The effect of abutment geometry and application of submerged vanes on bridge abutment scour

Scouring may occur as a result of natural changes in the flow in the waterway or as a result of human activities such as construction of structures in the flow path or removal of bed materials.The Occurrence of scouring around the abutment is considered as one of the most important 4- this phenomenon, several methods have been proposed. In the present study, the effect of two parameters of the geometric shape of the bridge abutment, as well as the presence of submerged vanes with selected arrangements, on the amount of scour around the bridge abutment was investigated. Most of the methods that are used to control and reduce scouring are divided into two categories: methods of changing the flow pattern and methods of increasing bed resistance, and researchers have used each of these methods to reduce scouring.

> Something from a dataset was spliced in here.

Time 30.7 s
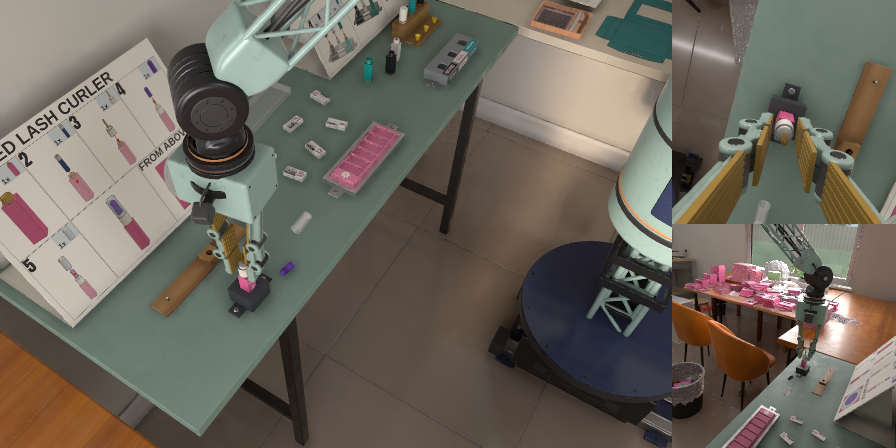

In this research, a physical model of four different shapes including 90 degree rectangular, rectangular abutment with fin-wall with 60 degree flow line, rectangular abutment with fin- wall with 45 degree flow line and rectangular abutment with circular fins was designed and built. Submerged vanes were also tested in four different arrangements of parallel rows, zigzag rows, oblique zigzag and pine, in two Submergence ratios of 2 and 3 and at an angle of 20° to the flow on each of the four abutments, at constant discharge. The tests were performed at a flow rate of 34 liters per second and a water depth of 12 cm. The criterion of the equilibrium time in these experiments is the same criterion that Kumar et al. considered in their research, and it is equal to the time when the changes in scouring depth do not exceed one millimeter in three consecutive hours. Therefore, in the current research, by conducting a 12-hour test for each of the abutmentmodes, this duration was estimated to be 5 hours for all four types of abutment. All the experiments of this research were done in clear water conditions. At the beginning of the tests, four control tests were performed with the support in four different states and without the submerged vanes. After completing the tests, the maximum scouring depth for each abutment was obtained as follows: the maximum relative scouring depth of the rectangular abutments 90° 1.01, the maximum scouring depth of the rectangular abutment of the fin wall of the flow line 60° 0.43, The rectangular abutment of the fin wall of the 45 degree flow line was 0.41 and the rectangular abutment with circular fins was 0.36. In the following tests, for each of the different support states, the length and width of the scour hole were measured separately for four different arrangements of sunken plates, in two absorption ratios of 2 and 3.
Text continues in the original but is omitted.